Everyone is different, so I wouldn't be surprised if someone disagrees, but like I said, after doing this for 15 years, this is what I have found to work for me.
As you said, cardio first thing in the morning is best, but if you have to do it all during a lifting session, lifting then cario is the way to go. The reason is two-fold. First you get to use your glycogen stores to lift heavier weights, and then once that is depleted with the weight training, your body goes straight to burning fat without having to bur through the glycogen first when you start cardio.
To do it the other way around your body will take longer to get into the fat-burning zone, thus less fat will be processed as fuel, and you'll then have nothing in your muscles to push the weight up with.
As for the OP's question about an empty stomach, I usually don't eat for at least an hour before I lift, but that's not to say that I have an empty stomach when I hit the gym.
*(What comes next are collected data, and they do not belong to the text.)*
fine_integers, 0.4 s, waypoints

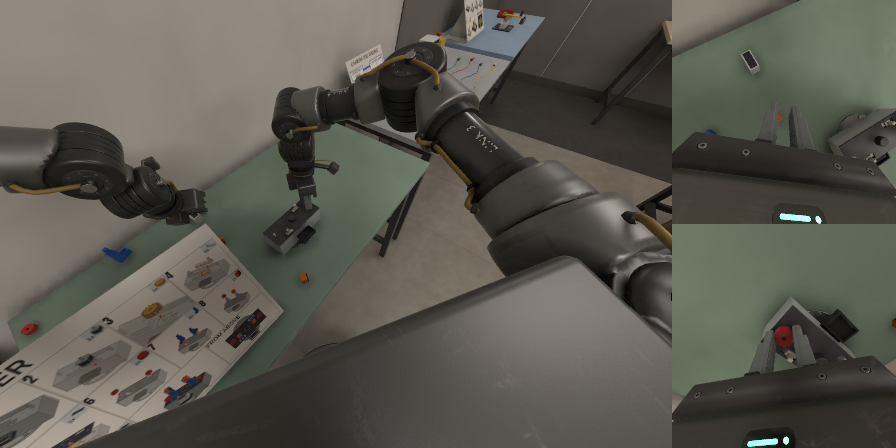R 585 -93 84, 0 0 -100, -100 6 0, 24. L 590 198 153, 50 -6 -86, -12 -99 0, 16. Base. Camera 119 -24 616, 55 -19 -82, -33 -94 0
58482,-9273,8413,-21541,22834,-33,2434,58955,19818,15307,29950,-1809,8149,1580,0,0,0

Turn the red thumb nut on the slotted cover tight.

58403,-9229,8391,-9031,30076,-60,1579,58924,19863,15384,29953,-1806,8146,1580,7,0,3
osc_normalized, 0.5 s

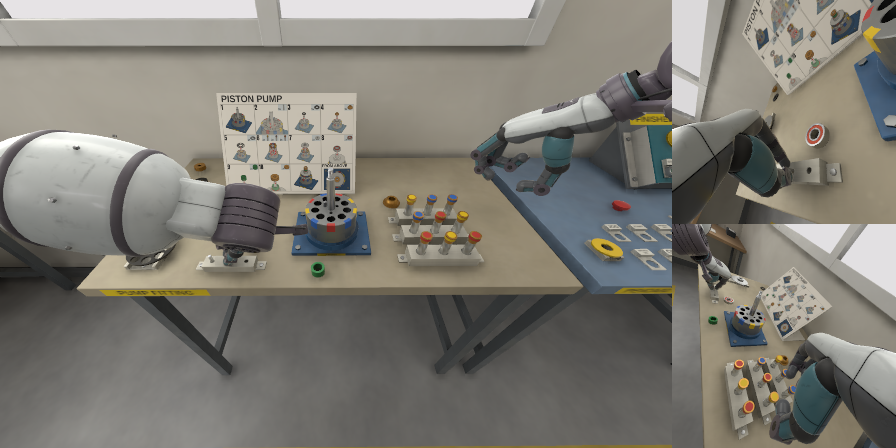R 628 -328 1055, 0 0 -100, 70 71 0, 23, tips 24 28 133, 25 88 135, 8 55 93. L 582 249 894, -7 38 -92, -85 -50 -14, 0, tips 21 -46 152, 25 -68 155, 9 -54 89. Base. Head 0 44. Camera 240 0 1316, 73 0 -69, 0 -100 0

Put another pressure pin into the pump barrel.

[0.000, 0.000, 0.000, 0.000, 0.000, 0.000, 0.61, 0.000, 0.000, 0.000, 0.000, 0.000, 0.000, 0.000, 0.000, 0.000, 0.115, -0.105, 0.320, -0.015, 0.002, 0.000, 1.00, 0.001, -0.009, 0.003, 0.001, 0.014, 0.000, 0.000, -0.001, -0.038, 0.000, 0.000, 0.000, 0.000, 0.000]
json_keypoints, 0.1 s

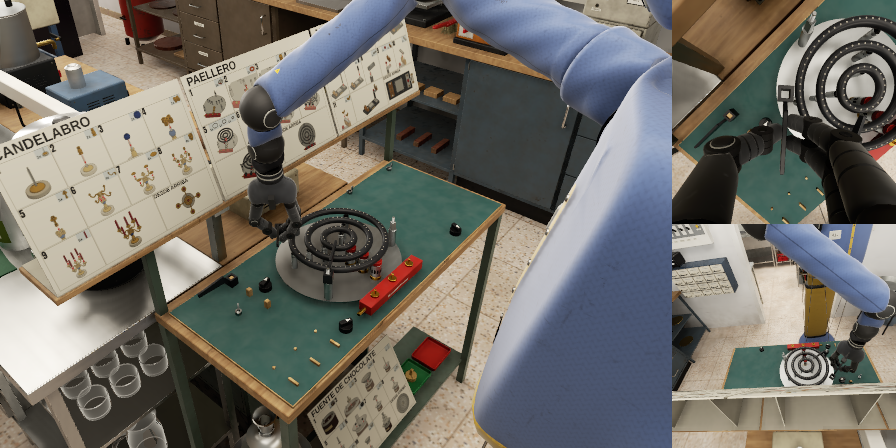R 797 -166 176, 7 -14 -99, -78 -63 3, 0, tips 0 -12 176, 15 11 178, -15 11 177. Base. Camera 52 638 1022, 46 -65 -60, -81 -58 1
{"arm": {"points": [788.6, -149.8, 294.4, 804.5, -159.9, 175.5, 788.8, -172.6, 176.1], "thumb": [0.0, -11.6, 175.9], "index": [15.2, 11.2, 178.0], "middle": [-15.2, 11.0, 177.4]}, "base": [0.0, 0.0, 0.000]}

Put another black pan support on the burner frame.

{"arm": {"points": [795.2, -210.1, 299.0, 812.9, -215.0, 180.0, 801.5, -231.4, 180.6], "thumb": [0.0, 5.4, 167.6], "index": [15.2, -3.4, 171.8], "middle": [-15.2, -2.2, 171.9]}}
The goal is to have fuel for your muscles all day long, as if you truly have an empty stomach your body will go into starvation mode, your body will then store fat for the percieved long-term famine, and use muscle for energy.
All the times I have successfully dieted without adversely affecting strength I was never hungry. If you do it right your body will have ample nutrition, and still turn to fat for energy when requested. It may not be as quick as a fad diet, but it's alot healthier, and usually the progress is more long-term.